What happens if employer contacts after hours?

Occasional contact is permissible under the Code, which recognizes that business needs may require out-of-hours working. For persistent contact, employees should first raise the issue informally or through grievance procedures. If unresolved, they can file a complaint with the WRC citing the Code alongside working time legislation.

Does right to disconnect apply during probation?

Yes. The Code applies to all employees regardless of their employment stage, including during probation. However, employees in their first 3 months may feel less comfortable asserting these rights in practice, even though they are legally entitled to the same protections as permanent staff.

How does right to disconnect affect on-call workers?

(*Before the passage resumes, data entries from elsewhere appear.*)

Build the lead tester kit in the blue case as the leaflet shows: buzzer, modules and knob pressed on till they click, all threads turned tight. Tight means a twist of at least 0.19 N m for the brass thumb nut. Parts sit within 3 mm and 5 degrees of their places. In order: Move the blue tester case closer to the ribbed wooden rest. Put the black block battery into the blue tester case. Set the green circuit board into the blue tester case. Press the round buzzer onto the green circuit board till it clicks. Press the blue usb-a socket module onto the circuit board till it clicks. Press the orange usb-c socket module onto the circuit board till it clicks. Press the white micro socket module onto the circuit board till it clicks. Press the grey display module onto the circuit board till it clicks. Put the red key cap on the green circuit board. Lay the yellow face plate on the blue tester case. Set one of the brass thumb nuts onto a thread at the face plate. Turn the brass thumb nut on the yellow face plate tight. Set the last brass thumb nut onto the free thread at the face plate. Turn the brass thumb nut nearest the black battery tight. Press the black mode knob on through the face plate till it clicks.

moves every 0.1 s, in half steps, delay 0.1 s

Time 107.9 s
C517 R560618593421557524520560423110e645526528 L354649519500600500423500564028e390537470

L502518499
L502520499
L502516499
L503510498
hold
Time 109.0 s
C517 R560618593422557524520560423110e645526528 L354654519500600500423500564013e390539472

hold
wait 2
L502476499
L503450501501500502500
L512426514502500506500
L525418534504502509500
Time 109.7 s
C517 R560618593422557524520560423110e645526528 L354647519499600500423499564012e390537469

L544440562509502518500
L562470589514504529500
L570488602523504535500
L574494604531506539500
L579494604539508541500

On-call and standby arrangements are treated differently. If you are formally rostered for on-call duty, you are within your normal working hours and expected to be available. Outside those agreed on-call periods, the right to disconnect applies as normal. Employers should compensate on-call availability separately from standard salary.

What is quiet firing in relation to disconnection?

“Quiet firing” is an informal term for workplace practices that effectively push employees out without formal dismissal—excluding someone from meetings, withholding development opportunities, or deliberately overloading them with after-hours work despite the right to disconnect. The Code does not directly address quiet firing, but systematic out-of-hours contact contrary to the Code could form part of a broader constructive dismissal claim.

Can revenge resignation follow disconnection disputes?

“Revenge resignation” describes an employee quitting suddenly in response to workplace mistreatment, often without notice. While not a legal concept, employees who feel their right to disconnect has been systematically ignored may choose to resign and potentially claim constructive dismissal. This path requires evidence of a sustained pattern rather than isolated incidents.